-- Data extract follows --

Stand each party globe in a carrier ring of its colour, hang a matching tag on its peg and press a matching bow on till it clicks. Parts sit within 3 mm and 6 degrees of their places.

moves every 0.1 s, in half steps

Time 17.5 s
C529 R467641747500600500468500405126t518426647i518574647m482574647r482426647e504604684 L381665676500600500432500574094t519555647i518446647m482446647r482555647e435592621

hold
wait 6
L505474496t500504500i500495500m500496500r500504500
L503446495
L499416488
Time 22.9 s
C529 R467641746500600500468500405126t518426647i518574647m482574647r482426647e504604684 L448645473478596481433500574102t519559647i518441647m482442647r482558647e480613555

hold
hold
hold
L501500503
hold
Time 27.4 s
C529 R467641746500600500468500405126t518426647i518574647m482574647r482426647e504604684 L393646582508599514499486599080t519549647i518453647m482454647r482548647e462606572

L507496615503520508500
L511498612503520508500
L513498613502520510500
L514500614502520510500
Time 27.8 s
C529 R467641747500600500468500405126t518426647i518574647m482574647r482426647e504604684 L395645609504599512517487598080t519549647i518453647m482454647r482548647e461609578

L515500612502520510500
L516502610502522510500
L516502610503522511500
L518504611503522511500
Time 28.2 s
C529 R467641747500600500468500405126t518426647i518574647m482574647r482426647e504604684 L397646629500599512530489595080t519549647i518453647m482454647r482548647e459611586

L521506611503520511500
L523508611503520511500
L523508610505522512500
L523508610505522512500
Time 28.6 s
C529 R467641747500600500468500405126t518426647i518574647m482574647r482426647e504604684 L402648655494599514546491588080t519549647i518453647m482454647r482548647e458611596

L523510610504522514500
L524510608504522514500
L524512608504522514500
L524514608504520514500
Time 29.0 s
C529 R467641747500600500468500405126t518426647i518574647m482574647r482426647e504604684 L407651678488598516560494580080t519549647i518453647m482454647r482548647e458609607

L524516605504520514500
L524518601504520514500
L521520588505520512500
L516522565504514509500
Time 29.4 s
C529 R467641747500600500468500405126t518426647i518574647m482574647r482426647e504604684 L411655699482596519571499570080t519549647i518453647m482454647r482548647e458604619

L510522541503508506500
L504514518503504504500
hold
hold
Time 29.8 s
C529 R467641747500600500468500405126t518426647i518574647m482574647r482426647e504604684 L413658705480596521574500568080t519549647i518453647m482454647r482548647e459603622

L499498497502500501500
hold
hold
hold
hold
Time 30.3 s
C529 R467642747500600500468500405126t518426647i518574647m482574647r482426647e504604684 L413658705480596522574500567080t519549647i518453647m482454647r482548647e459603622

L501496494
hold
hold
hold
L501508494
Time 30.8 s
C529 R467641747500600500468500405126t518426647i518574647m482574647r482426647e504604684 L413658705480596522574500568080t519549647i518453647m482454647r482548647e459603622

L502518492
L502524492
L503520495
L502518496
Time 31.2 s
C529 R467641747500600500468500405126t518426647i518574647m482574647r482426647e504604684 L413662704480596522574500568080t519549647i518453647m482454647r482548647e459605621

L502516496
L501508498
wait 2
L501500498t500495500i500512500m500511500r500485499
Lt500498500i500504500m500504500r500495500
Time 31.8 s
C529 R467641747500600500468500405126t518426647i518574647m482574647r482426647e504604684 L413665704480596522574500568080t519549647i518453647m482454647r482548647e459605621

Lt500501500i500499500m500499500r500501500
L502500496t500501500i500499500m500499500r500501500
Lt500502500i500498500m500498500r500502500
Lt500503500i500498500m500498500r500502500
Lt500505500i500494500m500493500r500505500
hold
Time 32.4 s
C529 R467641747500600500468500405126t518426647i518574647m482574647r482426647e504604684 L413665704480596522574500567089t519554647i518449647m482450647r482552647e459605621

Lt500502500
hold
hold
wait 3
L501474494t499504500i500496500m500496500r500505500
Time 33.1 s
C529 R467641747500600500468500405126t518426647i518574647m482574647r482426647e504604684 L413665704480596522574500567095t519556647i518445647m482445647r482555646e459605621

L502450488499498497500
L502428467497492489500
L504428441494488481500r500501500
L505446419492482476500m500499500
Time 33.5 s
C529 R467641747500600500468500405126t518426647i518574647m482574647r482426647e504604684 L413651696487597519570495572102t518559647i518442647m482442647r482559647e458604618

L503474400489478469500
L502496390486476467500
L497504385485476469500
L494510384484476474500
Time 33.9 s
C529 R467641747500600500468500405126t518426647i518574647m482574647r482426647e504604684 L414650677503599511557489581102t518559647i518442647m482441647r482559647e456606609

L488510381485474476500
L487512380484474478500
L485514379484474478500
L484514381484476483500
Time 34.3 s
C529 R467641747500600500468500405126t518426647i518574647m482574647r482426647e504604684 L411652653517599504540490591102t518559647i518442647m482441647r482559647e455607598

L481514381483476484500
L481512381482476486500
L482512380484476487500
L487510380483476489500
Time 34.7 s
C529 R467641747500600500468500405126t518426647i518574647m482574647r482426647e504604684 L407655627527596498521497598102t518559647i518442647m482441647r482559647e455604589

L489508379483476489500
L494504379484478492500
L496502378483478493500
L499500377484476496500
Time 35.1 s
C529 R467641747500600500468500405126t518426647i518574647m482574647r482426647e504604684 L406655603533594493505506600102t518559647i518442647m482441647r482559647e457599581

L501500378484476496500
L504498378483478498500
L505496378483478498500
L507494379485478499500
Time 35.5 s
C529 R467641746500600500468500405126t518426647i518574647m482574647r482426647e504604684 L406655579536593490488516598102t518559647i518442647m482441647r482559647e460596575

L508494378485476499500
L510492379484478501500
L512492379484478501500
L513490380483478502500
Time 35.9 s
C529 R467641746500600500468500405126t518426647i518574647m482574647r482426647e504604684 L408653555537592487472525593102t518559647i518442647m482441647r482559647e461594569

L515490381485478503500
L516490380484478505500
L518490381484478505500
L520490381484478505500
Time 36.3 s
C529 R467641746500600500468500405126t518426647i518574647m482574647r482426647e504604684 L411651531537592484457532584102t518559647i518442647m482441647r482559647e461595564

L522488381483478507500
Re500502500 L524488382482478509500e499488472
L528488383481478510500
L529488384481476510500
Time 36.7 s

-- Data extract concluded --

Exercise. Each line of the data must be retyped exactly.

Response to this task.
Stand each party globe in a carrier ring of its colour, hang a matching tag on its peg and press a matching bow on till it clicks. Parts sit within 3 mm and 6 degrees of their places.

moves every 0.1 s, in half steps

Time 17.5 s
C529 R467641747500600500468500405126t518426647i518574647m482574647r482426647e504604684 L381665676500600500432500574094t519555647i518446647m482446647r482555647e435592621

hold
wait 6
L505474496t500504500i500495500m500496500r500504500
L503446495
L499416488
Time 22.9 s
C529 R467641746500600500468500405126t518426647i518574647m482574647r482426647e504604684 L448645473478596481433500574102t519559647i518441647m482442647r482558647e480613555

hold
hold
hold
L501500503
hold
Time 27.4 s
C529 R467641746500600500468500405126t518426647i518574647m482574647r482426647e504604684 L393646582508599514499486599080t519549647i518453647m482454647r482548647e462606572

L507496615503520508500
L511498612503520508500
L513498613502520510500
L514500614502520510500
Time 27.8 s
C529 R467641747500600500468500405126t518426647i518574647m482574647r482426647e504604684 L395645609504599512517487598080t519549647i518453647m482454647r482548647e461609578

L515500612502520510500
L516502610502522510500
L516502610503522511500
L518504611503522511500
Time 28.2 s
C529 R467641747500600500468500405126t518426647i518574647m482574647r482426647e504604684 L397646629500599512530489595080t519549647i518453647m482454647r482548647e459611586

L521506611503520511500
L523508611503520511500
L523508610505522512500
L523508610505522512500
Time 28.6 s
C529 R467641747500600500468500405126t518426647i518574647m482574647r482426647e504604684 L402648655494599514546491588080t519549647i518453647m482454647r482548647e458611596

L523510610504522514500
L524510608504522514500
L524512608504522514500
L524514608504520514500
Time 29.0 s
C529 R467641747500600500468500405126t518426647i518574647m482574647r482426647e504604684 L407651678488598516560494580080t519549647i518453647m482454647r482548647e458609607

L524516605504520514500
L524518601504520514500
L521520588505520512500
L516522565504514509500
Time 29.4 s
C529 R467641747500600500468500405126t518426647i518574647m482574647r482426647e504604684 L411655699482596519571499570080t519549647i518453647m482454647r482548647e458604619

L510522541503508506500
L504514518503504504500
hold
hold
Time 29.8 s
C529 R467641747500600500468500405126t518426647i518574647m482574647r482426647e504604684 L413658705480596521574500568080t519549647i518453647m482454647r482548647e459603622

L499498497502500501500
hold
hold
hold
hold
Time 30.3 s
C529 R467642747500600500468500405126t518426647i518574647m482574647r482426647e504604684 L413658705480596522574500567080t519549647i518453647m482454647r482548647e459603622

L501496494
hold
hold
hold
L501508494
Time 30.8 s
C529 R467641747500600500468500405126t518426647i518574647m482574647r482426647e504604684 L413658705480596522574500568080t519549647i518453647m482454647r482548647e459603622

L502518492
L502524492
L503520495
L502518496
Time 31.2 s
C529 R467641747500600500468500405126t518426647i518574647m482574647r482426647e504604684 L413662704480596522574500568080t519549647i518453647m482454647r482548647e459605621

L502516496
L501508498
wait 2
L501500498t500495500i500512500m500511500r500485499
Lt500498500i500504500m500504500r500495500
Time 31.8 s
C529 R467641747500600500468500405126t518426647i518574647m482574647r482426647e504604684 L413665704480596522574500568080t519549647i518453647m482454647r482548647e459605621

Lt500501500i500499500m500499500r500501500
L502500496t500501500i500499500m500499500r500501500
Lt500502500i500498500m500498500r500502500
Lt500503500i500498500m500498500r500502500
Lt500505500i500494500m500493500r500505500
hold
Time 32.4 s
C529 R467641747500600500468500405126t518426647i518574647m482574647r482426647e504604684 L413665704480596522574500567089t519554647i518449647m482450647r482552647e459605621

Lt500502500
hold
hold
wait 3
L501474494t499504500i500496500m500496500r500505500
Time 33.1 s
C529 R467641747500600500468500405126t518426647i518574647m482574647r482426647e504604684 L413665704480596522574500567095t519556647i518445647m482445647r482555646e459605621

L502450488499498497500
L502428467497492489500
L504428441494488481500r500501500
L505446419492482476500m500499500
Time 33.5 s
C529 R467641747500600500468500405126t518426647i518574647m482574647r482426647e504604684 L413651696487597519570495572102t518559647i518442647m482442647r482559647e458604618

L503474400489478469500
L502496390486476467500
L497504385485476469500
L494510384484476474500
Time 33.9 s
C529 R467641747500600500468500405126t518426647i518574647m482574647r482426647e504604684 L414650677503599511557489581102t518559647i518442647m482441647r482559647e456606609

L488510381485474476500
L487512380484474478500
L485514379484474478500
L484514381484476483500
Time 34.3 s
C529 R467641747500600500468500405126t518426647i518574647m482574647r482426647e504604684 L411652653517599504540490591102t518559647i518442647m482441647r482559647e455607598

L481514381483476484500
L481512381482476486500
L482512380484476487500
L487510380483476489500
Time 34.7 s
C529 R467641747500600500468500405126t518426647i518574647m482574647r482426647e504604684 L407655627527596498521497598102t518559647i518442647m482441647r482559647e455604589

L489508379483476489500
L494504379484478492500
L496502378483478493500
L499500377484476496500
Time 35.1 s
C529 R467641747500600500468500405126t518426647i518574647m482574647r482426647e504604684 L406655603533594493505506600102t518559647i518442647m482441647r482559647e457599581

L501500378484476496500
L504498378483478498500
L505496378483478498500
L507494379485478499500
Time 35.5 s
C529 R467641746500600500468500405126t518426647i518574647m482574647r482426647e504604684 L406655579536593490488516598102t518559647i518442647m482441647r482559647e460596575

L508494378485476499500
L510492379484478501500
L512492379484478501500
L513490380483478502500
Time 35.9 s
C529 R467641746500600500468500405126t518426647i518574647m482574647r482426647e504604684 L408653555537592487472525593102t518559647i518442647m482441647r482559647e461594569

L515490381485478503500
L516490380484478505500
L518490381484478505500
L520490381484478505500
Time 36.3 s
C529 R467641746500600500468500405126t518426647i518574647m482574647r482426647e504604684 L411651531537592484457532584102t518559647i518442647m482441647r482559647e461595564

L522488381483478507500
Re500502500 L524488382482478509500e499488472
L528488383481478510500
L529488384481476510500
Time 36.7 s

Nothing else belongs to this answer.